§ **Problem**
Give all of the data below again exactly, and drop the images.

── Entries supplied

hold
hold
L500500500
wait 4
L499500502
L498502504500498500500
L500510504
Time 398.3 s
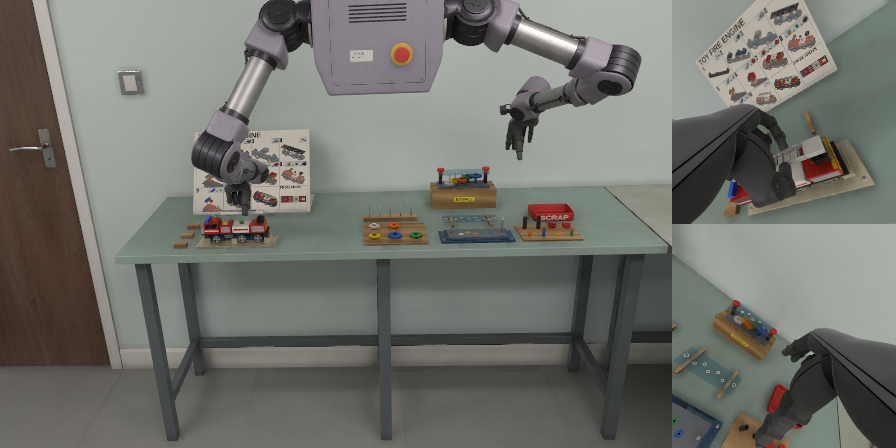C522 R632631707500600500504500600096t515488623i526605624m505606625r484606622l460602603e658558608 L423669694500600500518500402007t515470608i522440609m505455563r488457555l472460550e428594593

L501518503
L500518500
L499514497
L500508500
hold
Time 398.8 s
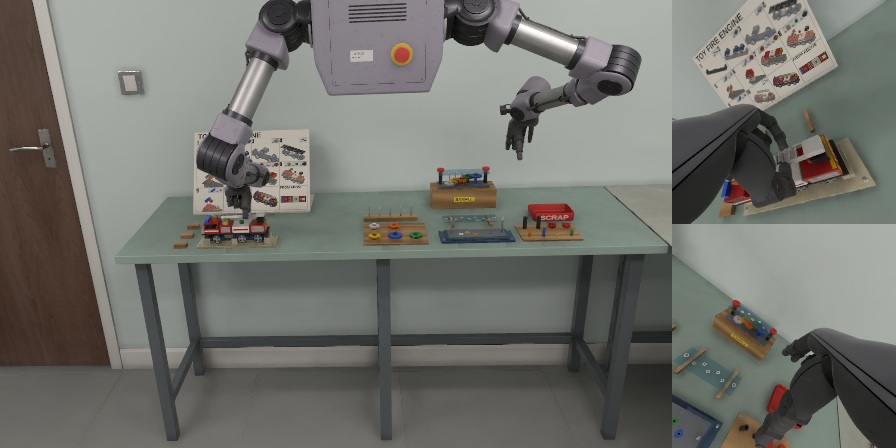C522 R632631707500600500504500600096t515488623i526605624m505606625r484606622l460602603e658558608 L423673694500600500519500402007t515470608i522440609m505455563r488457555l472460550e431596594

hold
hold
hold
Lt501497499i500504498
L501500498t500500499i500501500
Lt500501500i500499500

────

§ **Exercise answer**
hold
hold
L500500500
wait 4
L499500502
L498502504500498500500
L500510504
Time 398.3 s
C522 R632631707500600500504500600096t515488623i526605624m505606625r484606622l460602603e658558608 L423669694500600500518500402007t515470608i522440609m505455563r488457555l472460550e428594593

L501518503
L500518500
L499514497
L500508500
hold
Time 398.8 s
C522 R632631707500600500504500600096t515488623i526605624m505606625r484606622l460602603e658558608 L423673694500600500519500402007t515470608i522440609m505455563r488457555l472460550e431596594

hold
hold
hold
Lt501497499i500504498
L501500498t500500499i500501500
Lt500501500i500499500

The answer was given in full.